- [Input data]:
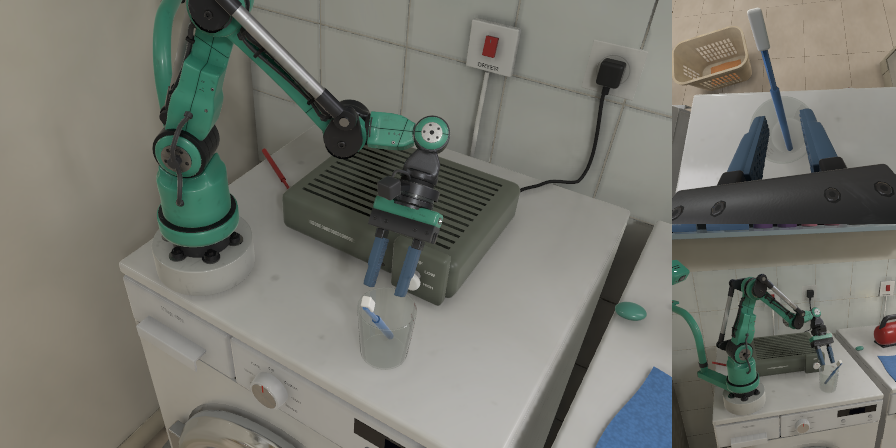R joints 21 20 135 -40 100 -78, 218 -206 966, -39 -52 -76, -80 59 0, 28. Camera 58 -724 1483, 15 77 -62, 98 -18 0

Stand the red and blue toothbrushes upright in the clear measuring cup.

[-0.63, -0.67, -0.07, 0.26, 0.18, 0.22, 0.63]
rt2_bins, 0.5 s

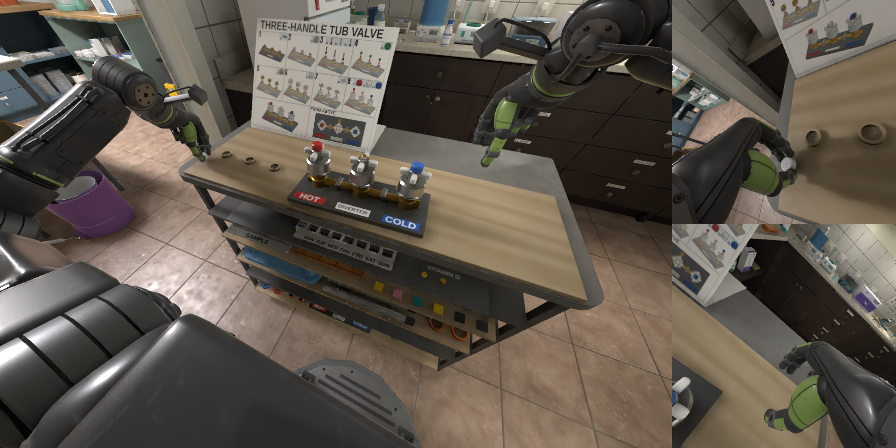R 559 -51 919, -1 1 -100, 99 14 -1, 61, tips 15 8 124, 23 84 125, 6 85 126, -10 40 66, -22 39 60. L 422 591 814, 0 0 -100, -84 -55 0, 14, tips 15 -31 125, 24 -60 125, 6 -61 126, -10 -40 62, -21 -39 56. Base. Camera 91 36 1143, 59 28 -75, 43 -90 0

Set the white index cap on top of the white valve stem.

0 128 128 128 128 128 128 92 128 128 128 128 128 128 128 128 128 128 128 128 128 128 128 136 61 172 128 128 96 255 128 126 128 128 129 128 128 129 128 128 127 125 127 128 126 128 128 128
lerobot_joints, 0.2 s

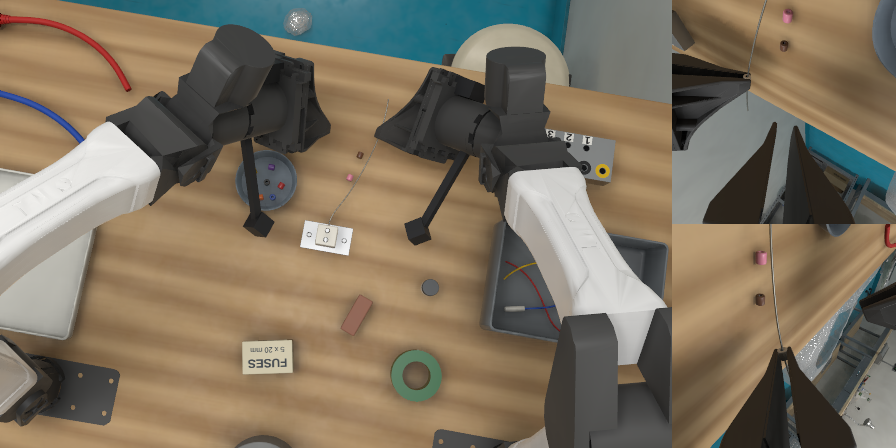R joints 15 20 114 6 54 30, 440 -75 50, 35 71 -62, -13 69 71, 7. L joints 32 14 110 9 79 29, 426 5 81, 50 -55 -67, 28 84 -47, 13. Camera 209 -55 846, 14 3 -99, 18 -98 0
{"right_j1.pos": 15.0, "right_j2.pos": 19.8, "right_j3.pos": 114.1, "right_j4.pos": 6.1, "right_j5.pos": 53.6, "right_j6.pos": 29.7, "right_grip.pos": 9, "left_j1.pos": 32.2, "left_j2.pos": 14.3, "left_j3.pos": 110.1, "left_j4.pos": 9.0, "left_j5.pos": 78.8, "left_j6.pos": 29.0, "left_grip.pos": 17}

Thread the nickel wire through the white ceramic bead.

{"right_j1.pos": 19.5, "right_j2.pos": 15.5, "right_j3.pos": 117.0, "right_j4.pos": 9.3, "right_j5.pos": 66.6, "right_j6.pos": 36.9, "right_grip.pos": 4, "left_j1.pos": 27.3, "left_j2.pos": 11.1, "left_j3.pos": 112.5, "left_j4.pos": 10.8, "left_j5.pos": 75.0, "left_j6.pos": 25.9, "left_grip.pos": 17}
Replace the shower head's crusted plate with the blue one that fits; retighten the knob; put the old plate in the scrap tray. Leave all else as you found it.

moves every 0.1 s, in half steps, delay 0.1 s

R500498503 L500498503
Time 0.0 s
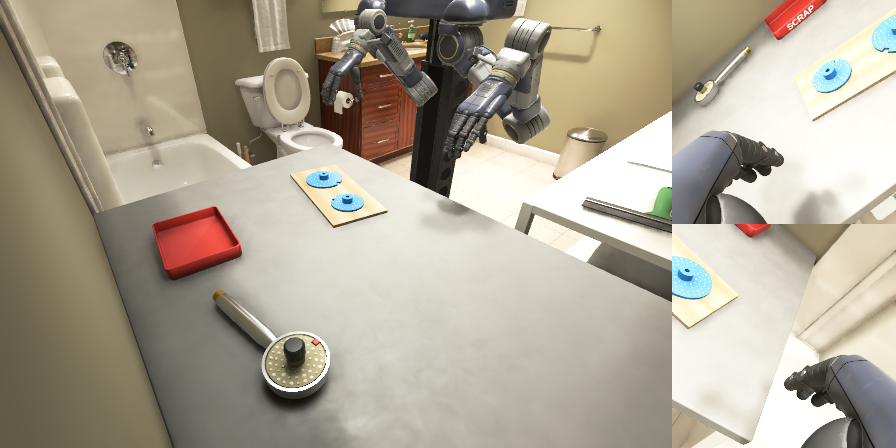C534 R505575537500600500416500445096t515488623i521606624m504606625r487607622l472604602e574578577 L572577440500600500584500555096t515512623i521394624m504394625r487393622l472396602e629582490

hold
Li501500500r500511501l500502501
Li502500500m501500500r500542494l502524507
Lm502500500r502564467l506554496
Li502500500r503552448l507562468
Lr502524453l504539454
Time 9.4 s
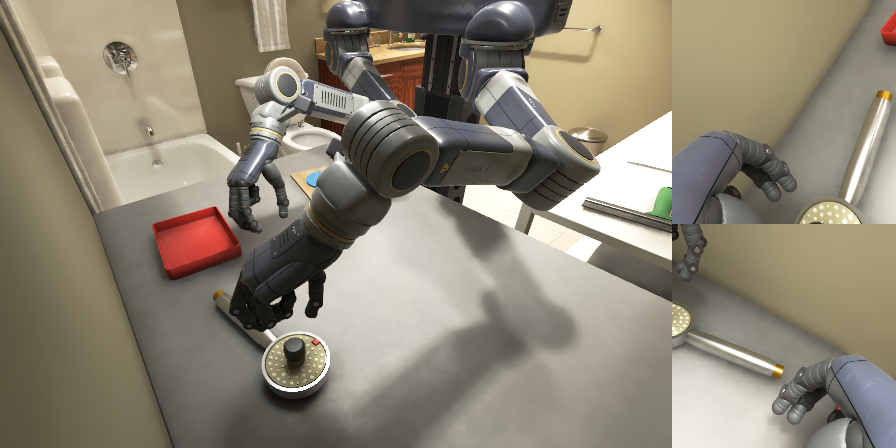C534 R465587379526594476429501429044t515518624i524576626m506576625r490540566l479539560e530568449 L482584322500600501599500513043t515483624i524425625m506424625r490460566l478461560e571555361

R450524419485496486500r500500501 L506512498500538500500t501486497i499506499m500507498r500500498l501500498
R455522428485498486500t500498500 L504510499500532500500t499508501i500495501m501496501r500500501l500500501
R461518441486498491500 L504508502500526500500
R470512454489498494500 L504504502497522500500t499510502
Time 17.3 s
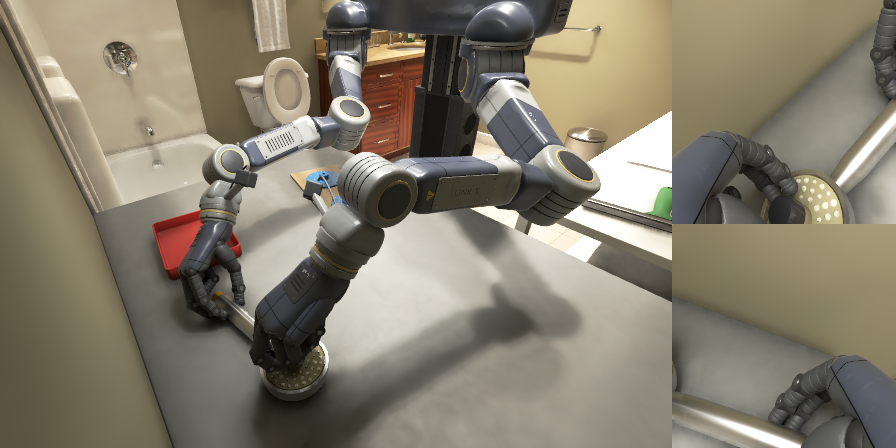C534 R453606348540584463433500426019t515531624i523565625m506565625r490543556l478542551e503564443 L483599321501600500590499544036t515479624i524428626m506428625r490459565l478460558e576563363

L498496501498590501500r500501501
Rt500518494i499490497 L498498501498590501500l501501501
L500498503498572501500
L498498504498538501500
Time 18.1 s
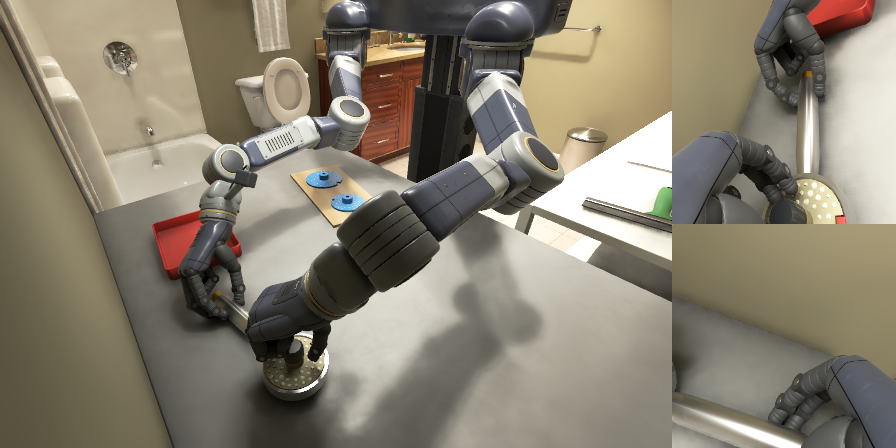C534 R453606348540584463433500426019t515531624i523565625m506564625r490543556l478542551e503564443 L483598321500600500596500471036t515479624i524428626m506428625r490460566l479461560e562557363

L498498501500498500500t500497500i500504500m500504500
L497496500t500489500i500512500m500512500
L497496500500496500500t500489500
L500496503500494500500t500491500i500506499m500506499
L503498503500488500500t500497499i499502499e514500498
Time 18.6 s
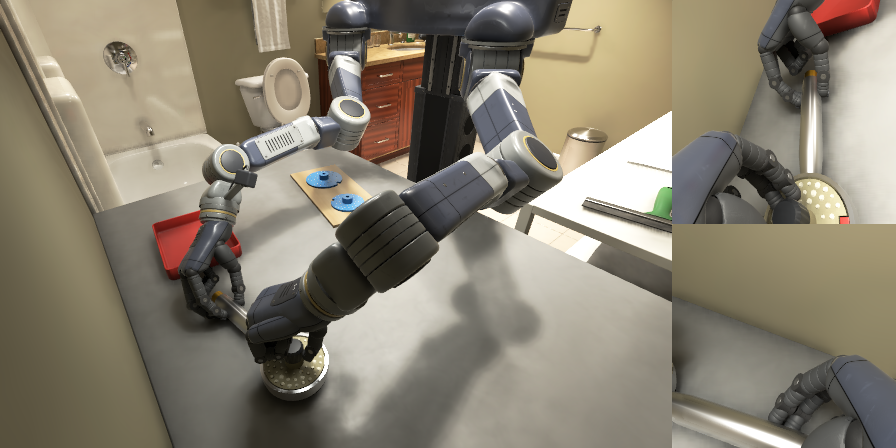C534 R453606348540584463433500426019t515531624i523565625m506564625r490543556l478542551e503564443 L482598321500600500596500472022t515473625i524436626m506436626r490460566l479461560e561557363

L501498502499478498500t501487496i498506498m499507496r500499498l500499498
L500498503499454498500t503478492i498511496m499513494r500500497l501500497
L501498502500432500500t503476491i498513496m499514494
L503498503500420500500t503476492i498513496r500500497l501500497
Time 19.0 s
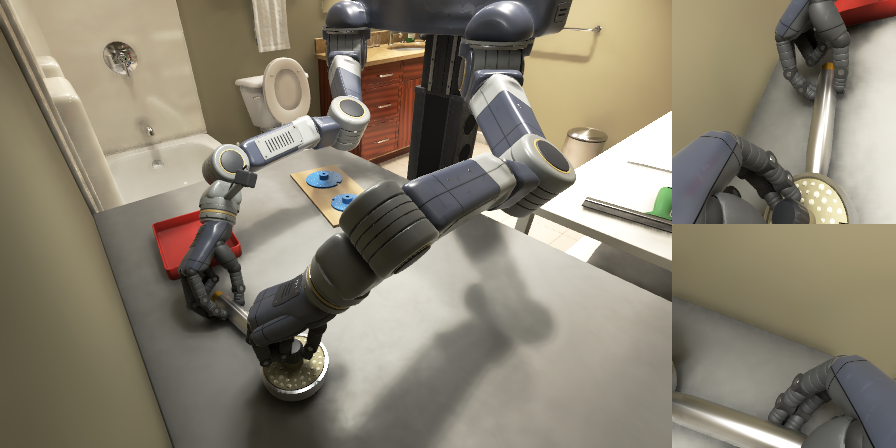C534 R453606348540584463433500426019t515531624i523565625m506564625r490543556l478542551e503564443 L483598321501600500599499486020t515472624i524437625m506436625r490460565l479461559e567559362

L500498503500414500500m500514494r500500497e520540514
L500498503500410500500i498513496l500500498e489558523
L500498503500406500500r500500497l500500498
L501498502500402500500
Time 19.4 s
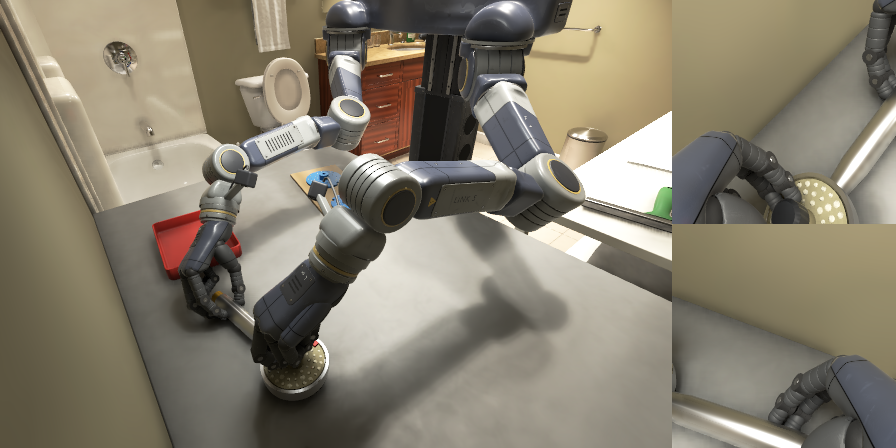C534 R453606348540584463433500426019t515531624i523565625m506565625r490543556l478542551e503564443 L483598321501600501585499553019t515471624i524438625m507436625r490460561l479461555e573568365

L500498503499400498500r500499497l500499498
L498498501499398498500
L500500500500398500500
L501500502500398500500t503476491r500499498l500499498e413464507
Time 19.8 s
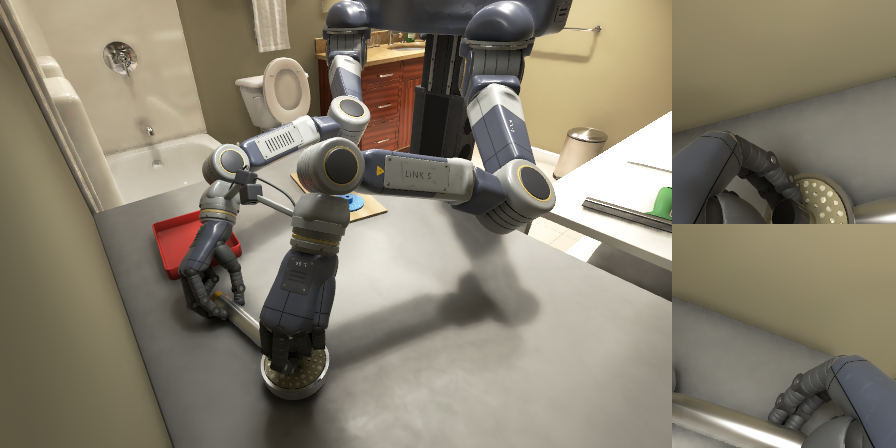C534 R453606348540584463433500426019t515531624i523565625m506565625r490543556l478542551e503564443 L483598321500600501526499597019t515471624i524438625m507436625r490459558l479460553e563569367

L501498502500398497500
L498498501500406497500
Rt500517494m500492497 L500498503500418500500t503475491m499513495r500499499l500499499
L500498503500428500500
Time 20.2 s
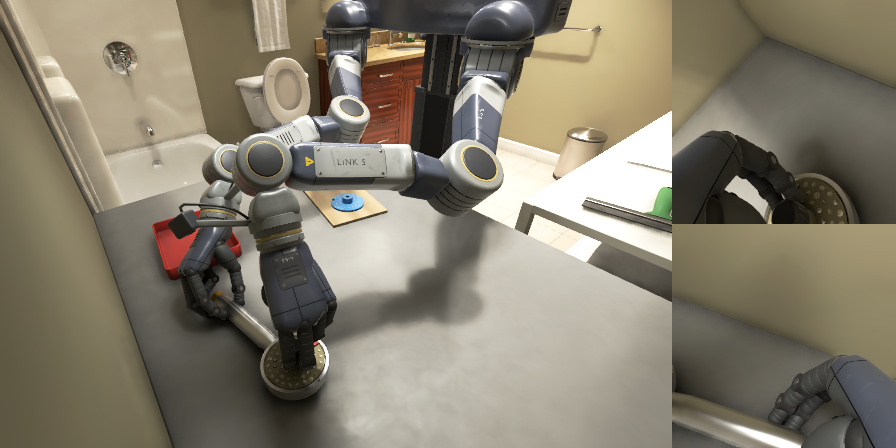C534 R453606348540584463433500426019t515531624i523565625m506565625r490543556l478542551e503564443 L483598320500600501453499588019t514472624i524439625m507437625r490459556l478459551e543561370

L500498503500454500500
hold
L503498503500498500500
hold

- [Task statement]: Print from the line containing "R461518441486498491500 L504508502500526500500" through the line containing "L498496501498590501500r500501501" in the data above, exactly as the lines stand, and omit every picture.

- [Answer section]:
R461518441486498491500 L504508502500526500500
R470512454489498494500 L504504502497522500500t499510502
Time 17.3 s
C534 R453606348540584463433500426019t515531624i523565625m506565625r490543556l478542551e503564443 L483599321501600500590499544036t515479624i524428626m506428625r490459565l478460558e576563363

L498496501498590501500r500501501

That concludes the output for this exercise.